God and Mammon in Chicago

By Alexander L. Taylor III

Cardinal Cody's finances are under investigation

John Cardinal Cody, 73, has aroused passionate reactions ever since he was appointed Archbishop of Chicago in 1965. His detractors found him cold, arrogant and aloof, given to acting arbitrarily without consulting lower church officials. His supporters praised his generally strong record on civil rights and his relatively efficient administration of the nation's largest Roman Catholic archdiocese (2.4 million members).

But friends and foes alike were shocked by allegations last week that Cody diverted up to $1 million in tax-free church funds to enrich a longtime friend, Helen Dolan Wilson, 74. The Chicago Sun-Times, which had been investigating Cody's financial affairs for 18 months, splashed its findings across six pages. The newspaper reported, accurately, that a U.S. grand jury is investigating the charges. It is the first time that a church official of Cody's rank has ever been the subject of a federal investigation. "This is the biggest thing since the Chicago fire," said a local lawyer. Cody promised to respond "when all of the allegations, false and otherwise, have been made and clarified." He added: "When one is falsely accused, one wonders what is the reason."
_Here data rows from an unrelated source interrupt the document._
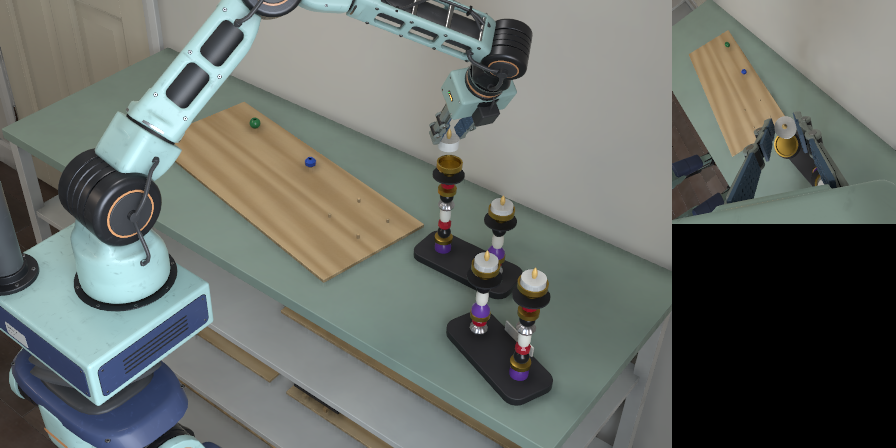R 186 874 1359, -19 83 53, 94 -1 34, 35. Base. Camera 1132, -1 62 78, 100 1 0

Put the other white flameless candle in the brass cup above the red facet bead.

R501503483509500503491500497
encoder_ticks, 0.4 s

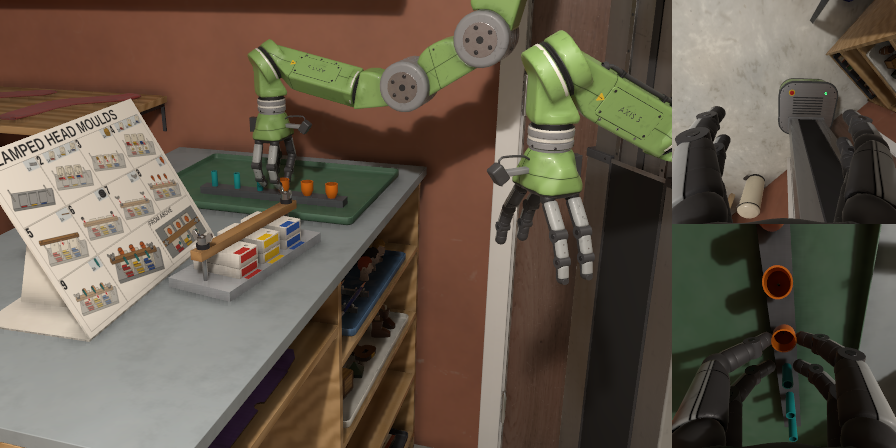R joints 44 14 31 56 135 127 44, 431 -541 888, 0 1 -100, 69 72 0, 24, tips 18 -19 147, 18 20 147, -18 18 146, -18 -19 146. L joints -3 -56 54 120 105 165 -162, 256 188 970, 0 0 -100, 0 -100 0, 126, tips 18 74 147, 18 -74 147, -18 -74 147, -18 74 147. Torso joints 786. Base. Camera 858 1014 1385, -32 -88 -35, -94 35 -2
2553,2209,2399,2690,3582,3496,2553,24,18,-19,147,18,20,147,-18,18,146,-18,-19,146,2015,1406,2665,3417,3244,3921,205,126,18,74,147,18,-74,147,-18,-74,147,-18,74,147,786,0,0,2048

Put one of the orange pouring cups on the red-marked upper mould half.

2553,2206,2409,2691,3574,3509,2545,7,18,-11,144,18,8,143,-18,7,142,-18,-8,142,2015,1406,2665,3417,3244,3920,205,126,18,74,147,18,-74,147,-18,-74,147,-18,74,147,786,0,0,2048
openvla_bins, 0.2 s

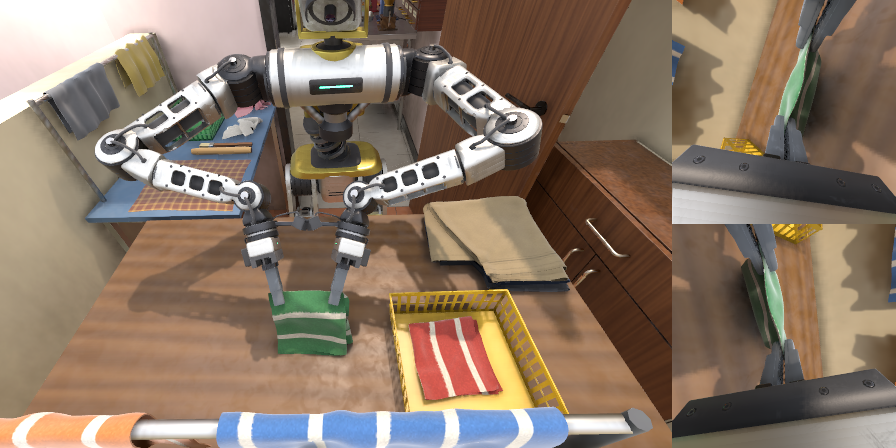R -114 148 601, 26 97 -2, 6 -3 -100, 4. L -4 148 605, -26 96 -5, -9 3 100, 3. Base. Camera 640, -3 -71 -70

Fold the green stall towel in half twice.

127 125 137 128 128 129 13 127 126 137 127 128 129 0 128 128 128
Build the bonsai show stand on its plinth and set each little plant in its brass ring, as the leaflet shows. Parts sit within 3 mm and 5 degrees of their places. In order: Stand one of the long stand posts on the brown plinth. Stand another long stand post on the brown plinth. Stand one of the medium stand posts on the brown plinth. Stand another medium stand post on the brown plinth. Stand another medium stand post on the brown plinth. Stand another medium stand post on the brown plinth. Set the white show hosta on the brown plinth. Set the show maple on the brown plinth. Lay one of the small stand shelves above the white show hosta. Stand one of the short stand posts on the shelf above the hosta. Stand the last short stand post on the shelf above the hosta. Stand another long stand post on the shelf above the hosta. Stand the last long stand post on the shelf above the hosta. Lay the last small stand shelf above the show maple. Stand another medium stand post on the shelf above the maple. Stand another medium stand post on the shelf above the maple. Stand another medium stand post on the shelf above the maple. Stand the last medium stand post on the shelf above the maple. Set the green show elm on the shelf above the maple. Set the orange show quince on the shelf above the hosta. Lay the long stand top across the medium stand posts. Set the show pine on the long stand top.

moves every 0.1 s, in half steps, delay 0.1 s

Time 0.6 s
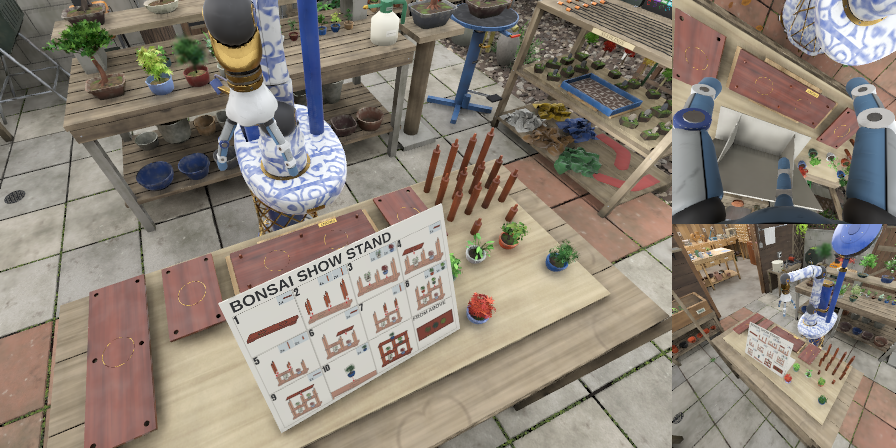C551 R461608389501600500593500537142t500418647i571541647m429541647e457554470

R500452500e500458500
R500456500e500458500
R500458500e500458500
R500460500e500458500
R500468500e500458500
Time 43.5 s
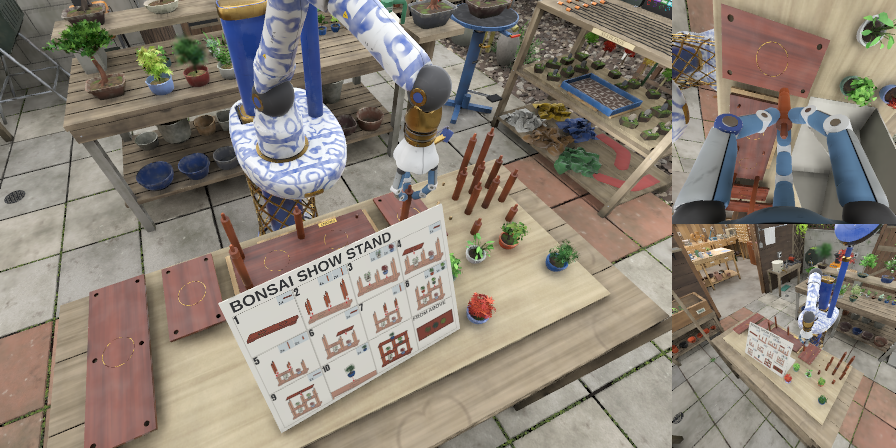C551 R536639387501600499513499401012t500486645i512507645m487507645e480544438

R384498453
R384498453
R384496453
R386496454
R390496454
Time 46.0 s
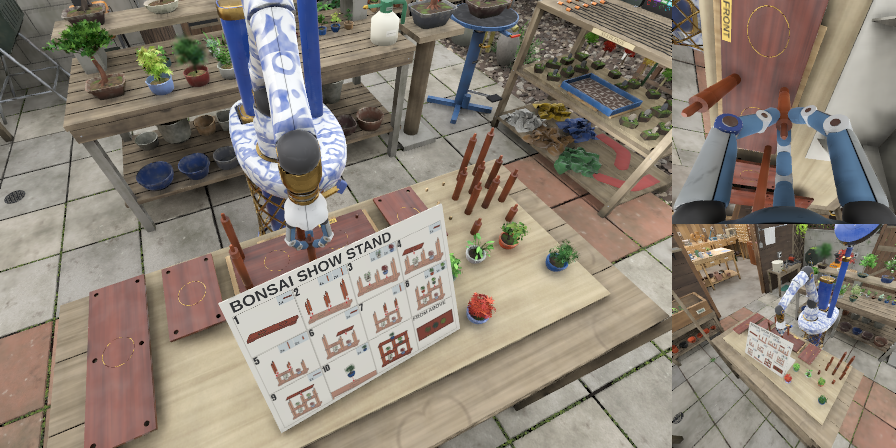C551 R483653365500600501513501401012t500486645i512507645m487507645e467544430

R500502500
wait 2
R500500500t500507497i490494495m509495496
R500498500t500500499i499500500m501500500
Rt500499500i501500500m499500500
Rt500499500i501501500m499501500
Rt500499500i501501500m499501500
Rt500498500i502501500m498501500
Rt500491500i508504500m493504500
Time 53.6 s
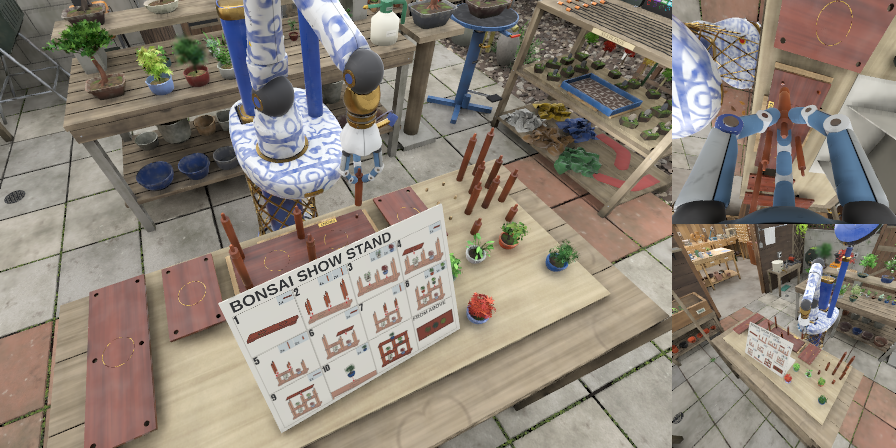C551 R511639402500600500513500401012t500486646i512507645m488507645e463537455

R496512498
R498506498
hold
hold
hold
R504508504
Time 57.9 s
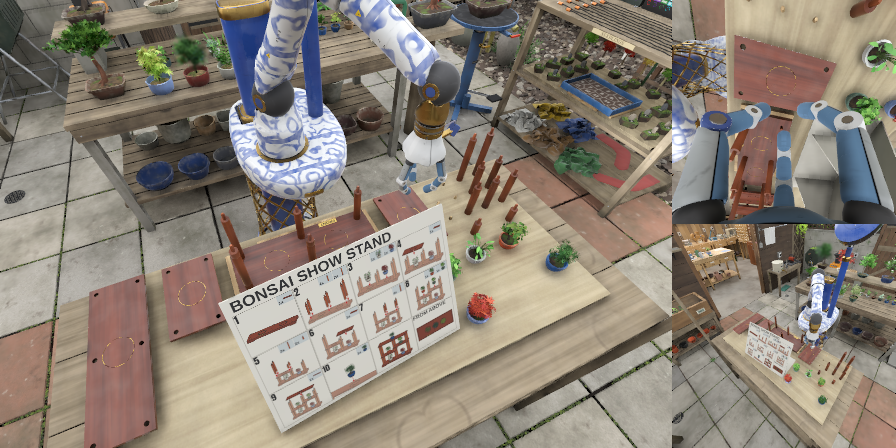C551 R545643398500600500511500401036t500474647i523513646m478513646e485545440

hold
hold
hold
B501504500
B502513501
No one around Cody was denying that he and Wilson have been close friends for decades. The two grew up together in the same Irish Catholic neighborhood in St. Louis. Wilson's father married Cody's aunt in 1913, and they have described themselves as "cousins." Cody had helped Wilson obtain a clerical job in the St. Louis Archdiocese that she held for 25 years. She was a prominent guest at religious ceremonies in which Cody participated. She accompanied him to Rome for his 1967 induction into the College of Cardinals.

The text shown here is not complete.